5. Replica lag (when using read replicas)

If you wire ConnectionStrings:AmporaRead to a replica:

  • The replica's data lags the primary by some milliseconds-to-seconds.
  • Dashboard reads on the replica may show "just-yesterday" values for a brief window after a write.
  • For that reason, the rollout state machine and audit writes always go to the primary.

If you see "just published a config but it does not appear in the list", check replica lag with SELECT now() - pg_last_xact_replay_timestamp(); on the replica.

6. Disk full

PostgreSQL stops accepting writes when disk is exhausted. The applications gets disk full errors on every write.

  • Free space (du, pg_total_relation_size(...) to find the largest tables).
  • Bump retention if audit_event_archive is the largest.
  • Bump WAL volume size if WAL is the largest.

7. Locked / wedged

A long-running transaction can lock a row that the live application needs:

SELECT
  blocked_locks.pid AS blocked_pid,
  blocked_activity.usename AS blocked_user,
  blocking_locks.pid AS blocking_pid,
  blocking_activity.usename AS blocking_user,
  blocked_activity.query AS blocked_statement
FROM pg_catalog.pg_locks blocked_locks
JOIN pg_catalog.pg_stat_activity blocked_activity
  ON blocked_activity.pid = blocked_locks.pid
JOIN pg_catalog.pg_locks blocking_locks
  ON blocking_locks.locktype = blocked_locks.locktype
  AND blocking_locks.pid != blocked_locks.pid
  AND blocking_locks.granted
JOIN pg_catalog.pg_stat_activity blocking_activity
  ON blocking_activity.pid = blocking_locks.pid
WHERE NOT blocked_locks.granted;

The query that holds the lock is shown. If it is an Ampora query that should not be long-running, capture the trace and open an issue. If it is some external session (a psql left open), terminate it.

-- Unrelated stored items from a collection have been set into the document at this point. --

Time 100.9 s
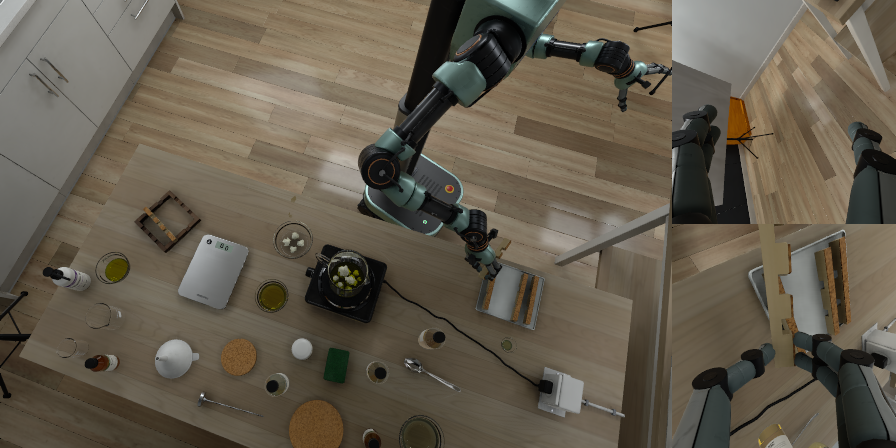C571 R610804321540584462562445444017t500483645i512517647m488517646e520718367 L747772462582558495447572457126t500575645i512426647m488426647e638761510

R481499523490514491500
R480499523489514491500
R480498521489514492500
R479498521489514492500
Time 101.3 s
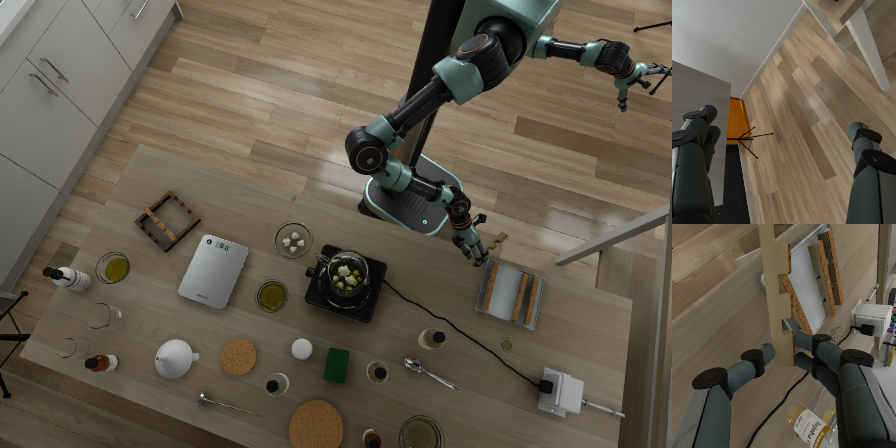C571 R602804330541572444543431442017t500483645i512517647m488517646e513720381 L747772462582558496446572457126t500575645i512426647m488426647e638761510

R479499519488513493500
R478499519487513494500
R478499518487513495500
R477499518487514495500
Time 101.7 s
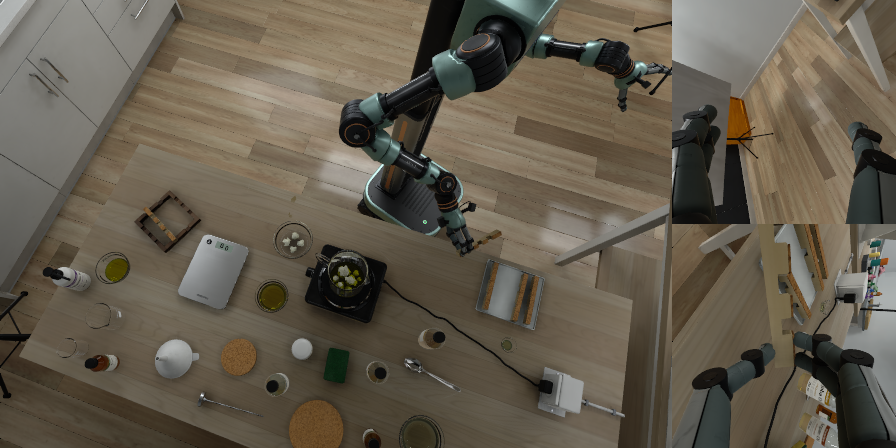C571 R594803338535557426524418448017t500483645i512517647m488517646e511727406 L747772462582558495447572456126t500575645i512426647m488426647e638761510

8. Restoring a backup that does not match the running version

If you restore a Postgres dump from version 1.4.x and run Ampora 1.5.x, EF migrations apply the missing migrations on startup. The reverse — 1.5.x dump on 1.4.x binary — is not supported: the binary cannot read the newer schema. Either upgrade the binary or restore from an older dump.

9. RLS lock-out (multi-tenant Hard Isolation)

If you accidentally connect with a non-tenant-scoped role and run a query that the RLS policies would refuse, you get an empty result (rather than a permission error). This can mask "data is missing" issues.

  • Confirm with SHOW ROLE.
  • Confirm with SELECT current_setting('app.tenant_id').
  • The Ampora pod always sets app.tenant_id per request via SET LOCAL. An out-of-band psql session does not, so RLS hides every row.